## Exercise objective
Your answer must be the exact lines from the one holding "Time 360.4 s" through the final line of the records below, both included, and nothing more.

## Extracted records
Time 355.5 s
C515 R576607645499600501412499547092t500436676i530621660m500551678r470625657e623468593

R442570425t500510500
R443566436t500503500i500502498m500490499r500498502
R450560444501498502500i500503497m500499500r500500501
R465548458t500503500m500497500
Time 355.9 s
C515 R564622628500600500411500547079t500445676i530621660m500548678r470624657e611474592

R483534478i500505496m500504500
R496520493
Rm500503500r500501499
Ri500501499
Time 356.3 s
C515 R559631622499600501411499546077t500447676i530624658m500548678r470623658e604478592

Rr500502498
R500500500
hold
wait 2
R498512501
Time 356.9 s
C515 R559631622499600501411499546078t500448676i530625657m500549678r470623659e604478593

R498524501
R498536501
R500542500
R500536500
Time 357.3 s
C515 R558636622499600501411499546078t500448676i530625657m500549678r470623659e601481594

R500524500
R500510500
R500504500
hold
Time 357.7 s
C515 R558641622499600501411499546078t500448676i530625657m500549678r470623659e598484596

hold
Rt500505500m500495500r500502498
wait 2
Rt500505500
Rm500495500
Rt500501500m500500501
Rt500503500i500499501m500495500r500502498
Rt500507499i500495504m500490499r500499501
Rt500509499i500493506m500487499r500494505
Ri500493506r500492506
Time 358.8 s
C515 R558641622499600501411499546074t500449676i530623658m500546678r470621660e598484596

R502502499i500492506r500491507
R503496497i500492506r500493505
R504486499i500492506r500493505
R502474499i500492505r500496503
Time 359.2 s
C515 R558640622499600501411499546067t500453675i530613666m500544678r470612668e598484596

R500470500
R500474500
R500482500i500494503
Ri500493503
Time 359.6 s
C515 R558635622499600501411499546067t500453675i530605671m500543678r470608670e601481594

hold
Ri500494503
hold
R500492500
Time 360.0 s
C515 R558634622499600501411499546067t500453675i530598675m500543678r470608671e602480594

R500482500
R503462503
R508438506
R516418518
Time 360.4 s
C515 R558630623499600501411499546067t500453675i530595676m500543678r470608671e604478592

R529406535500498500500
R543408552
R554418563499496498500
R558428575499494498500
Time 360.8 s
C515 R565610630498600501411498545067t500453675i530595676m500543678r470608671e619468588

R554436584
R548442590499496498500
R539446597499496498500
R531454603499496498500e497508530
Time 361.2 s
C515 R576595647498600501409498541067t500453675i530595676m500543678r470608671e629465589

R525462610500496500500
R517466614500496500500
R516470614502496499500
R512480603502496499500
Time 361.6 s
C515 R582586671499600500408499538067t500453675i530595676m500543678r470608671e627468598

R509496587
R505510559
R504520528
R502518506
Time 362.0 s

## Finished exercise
Time 360.4 s
C515 R558630623499600501411499546067t500453675i530595676m500543678r470608671e604478592

R529406535500498500500
R543408552
R554418563499496498500
R558428575499494498500
Time 360.8 s
C515 R565610630498600501411498545067t500453675i530595676m500543678r470608671e619468588

R554436584
R548442590499496498500
R539446597499496498500
R531454603499496498500e497508530
Time 361.2 s
C515 R576595647498600501409498541067t500453675i530595676m500543678r470608671e629465589

R525462610500496500500
R517466614500496500500
R516470614502496499500
R512480603502496499500
Time 361.6 s
C515 R582586671499600500408499538067t500453675i530595676m500543678r470608671e627468598

R509496587
R505510559
R504520528
R502518506
Time 362.0 s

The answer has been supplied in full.